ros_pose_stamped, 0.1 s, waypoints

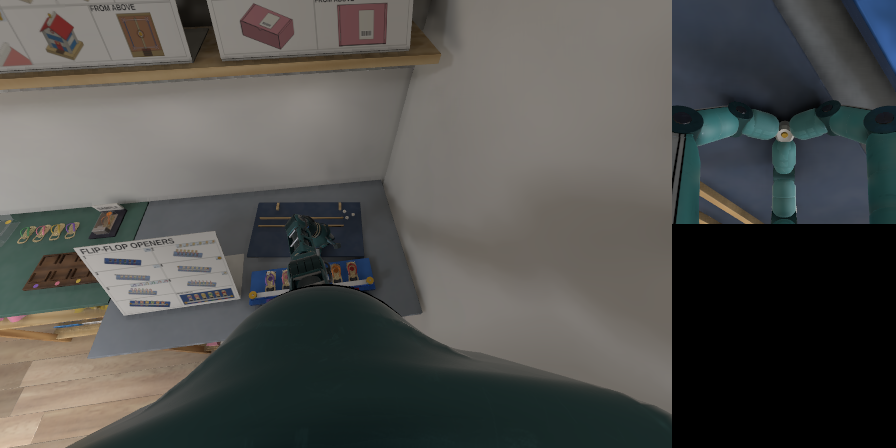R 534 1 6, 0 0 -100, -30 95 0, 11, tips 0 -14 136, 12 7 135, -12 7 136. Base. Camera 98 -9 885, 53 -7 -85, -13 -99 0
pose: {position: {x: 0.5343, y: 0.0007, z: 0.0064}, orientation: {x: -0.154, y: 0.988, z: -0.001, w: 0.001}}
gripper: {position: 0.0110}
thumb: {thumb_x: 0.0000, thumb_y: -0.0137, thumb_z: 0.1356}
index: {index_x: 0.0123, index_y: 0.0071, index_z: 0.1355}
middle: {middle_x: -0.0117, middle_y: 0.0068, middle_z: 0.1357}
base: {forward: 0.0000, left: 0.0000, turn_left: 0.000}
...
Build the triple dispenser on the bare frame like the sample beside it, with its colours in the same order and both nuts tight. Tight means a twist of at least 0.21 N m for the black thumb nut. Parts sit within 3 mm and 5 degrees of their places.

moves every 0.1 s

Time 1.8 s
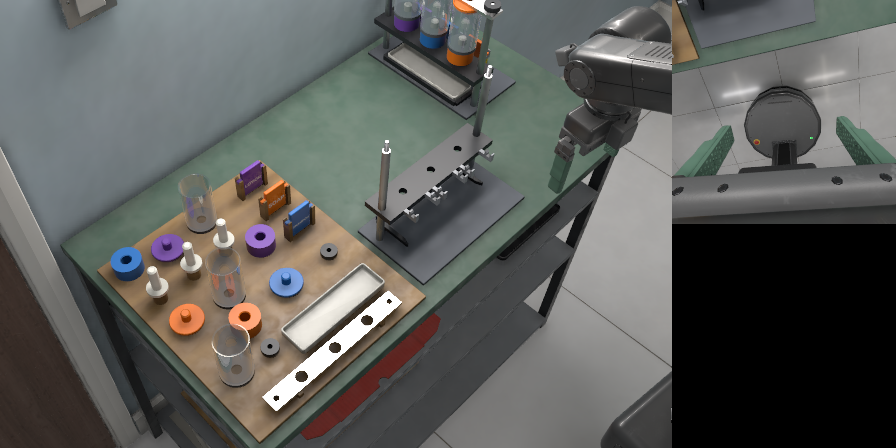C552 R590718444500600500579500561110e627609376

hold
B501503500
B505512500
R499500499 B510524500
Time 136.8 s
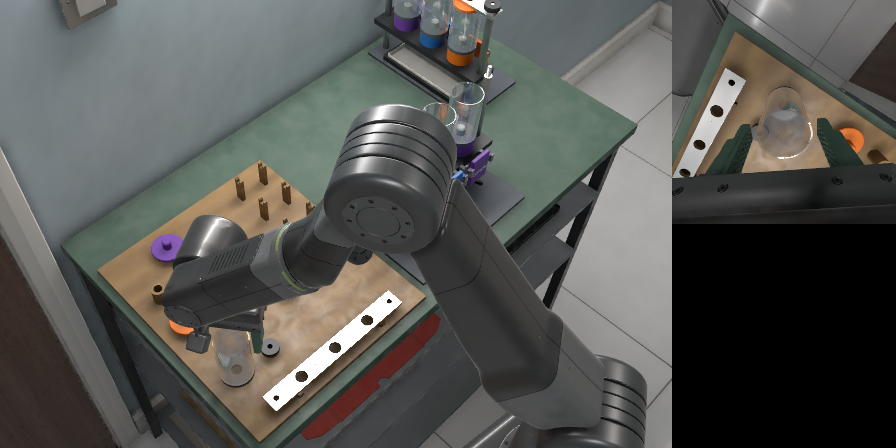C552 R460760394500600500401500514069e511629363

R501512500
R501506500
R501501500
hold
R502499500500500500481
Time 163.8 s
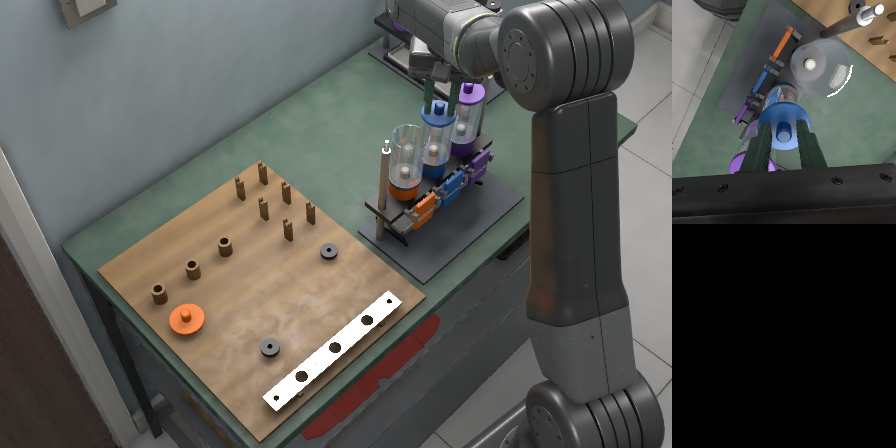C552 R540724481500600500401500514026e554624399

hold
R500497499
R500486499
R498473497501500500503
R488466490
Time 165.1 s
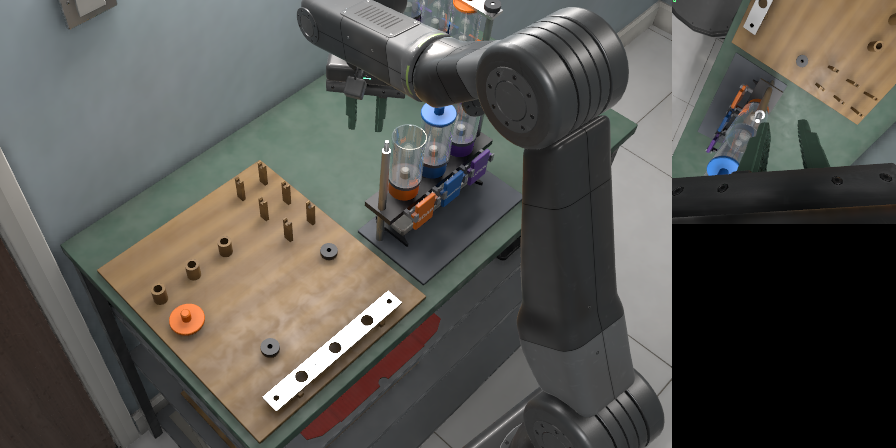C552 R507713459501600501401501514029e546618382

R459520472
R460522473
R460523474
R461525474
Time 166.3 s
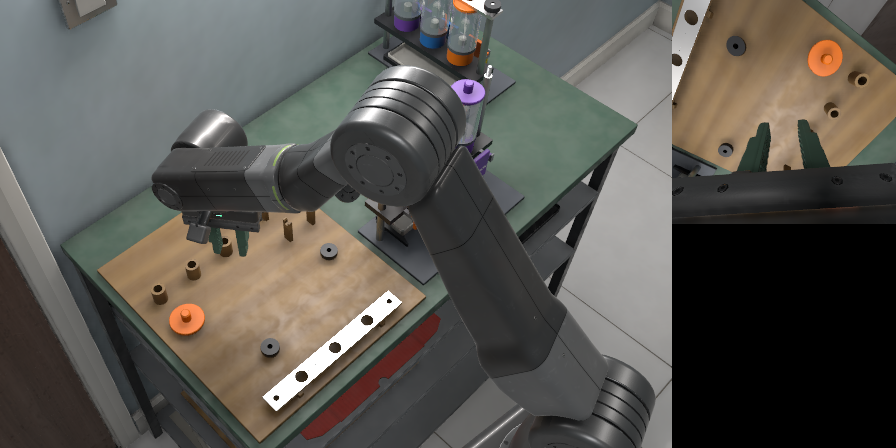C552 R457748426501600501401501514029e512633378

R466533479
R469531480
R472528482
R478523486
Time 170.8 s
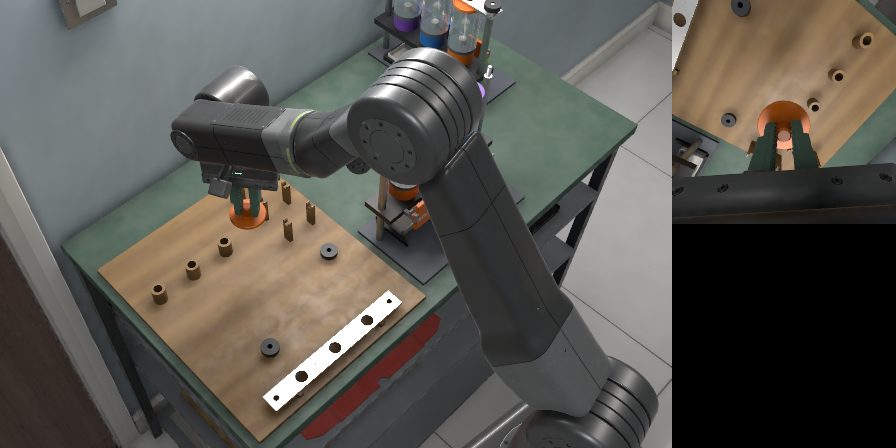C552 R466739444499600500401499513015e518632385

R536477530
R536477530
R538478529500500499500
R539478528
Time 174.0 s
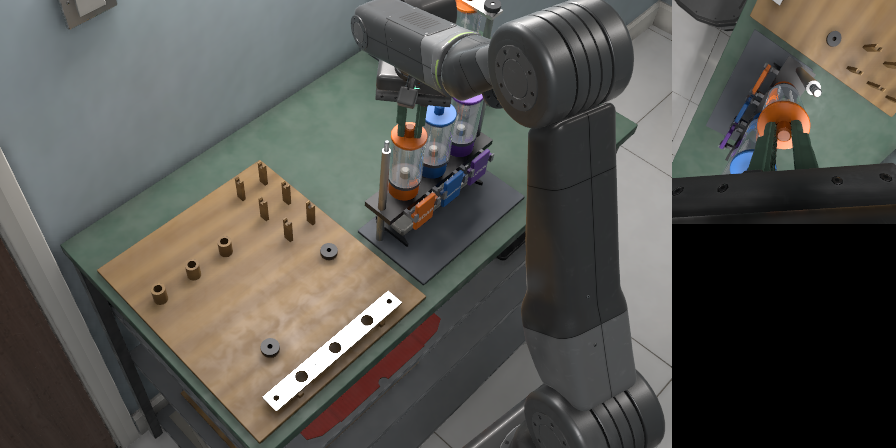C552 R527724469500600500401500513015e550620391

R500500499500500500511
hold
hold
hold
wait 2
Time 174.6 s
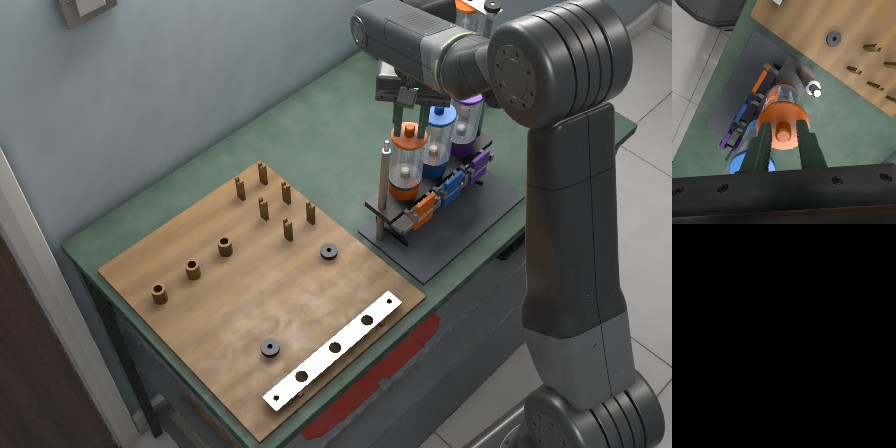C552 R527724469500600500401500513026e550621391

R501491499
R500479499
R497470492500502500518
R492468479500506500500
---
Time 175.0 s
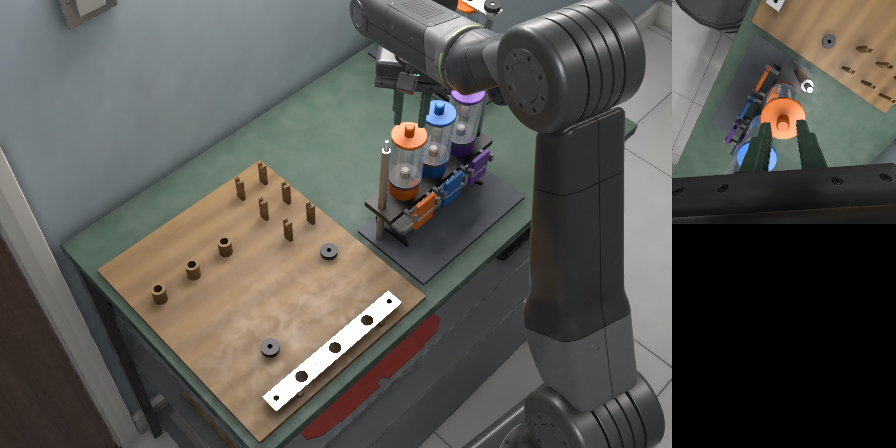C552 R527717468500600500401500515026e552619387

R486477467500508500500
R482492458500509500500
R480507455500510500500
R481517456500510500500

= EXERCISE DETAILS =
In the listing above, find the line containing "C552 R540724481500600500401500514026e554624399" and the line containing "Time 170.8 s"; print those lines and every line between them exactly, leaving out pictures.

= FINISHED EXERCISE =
C552 R540724481500600500401500514026e554624399

hold
R500497499
R500486499
R498473497501500500503
R488466490
Time 165.1 s
C552 R507713459501600501401501514029e546618382

R459520472
R460522473
R460523474
R461525474
Time 166.3 s
C552 R457748426501600501401501514029e512633378

R466533479
R469531480
R472528482
R478523486
Time 170.8 s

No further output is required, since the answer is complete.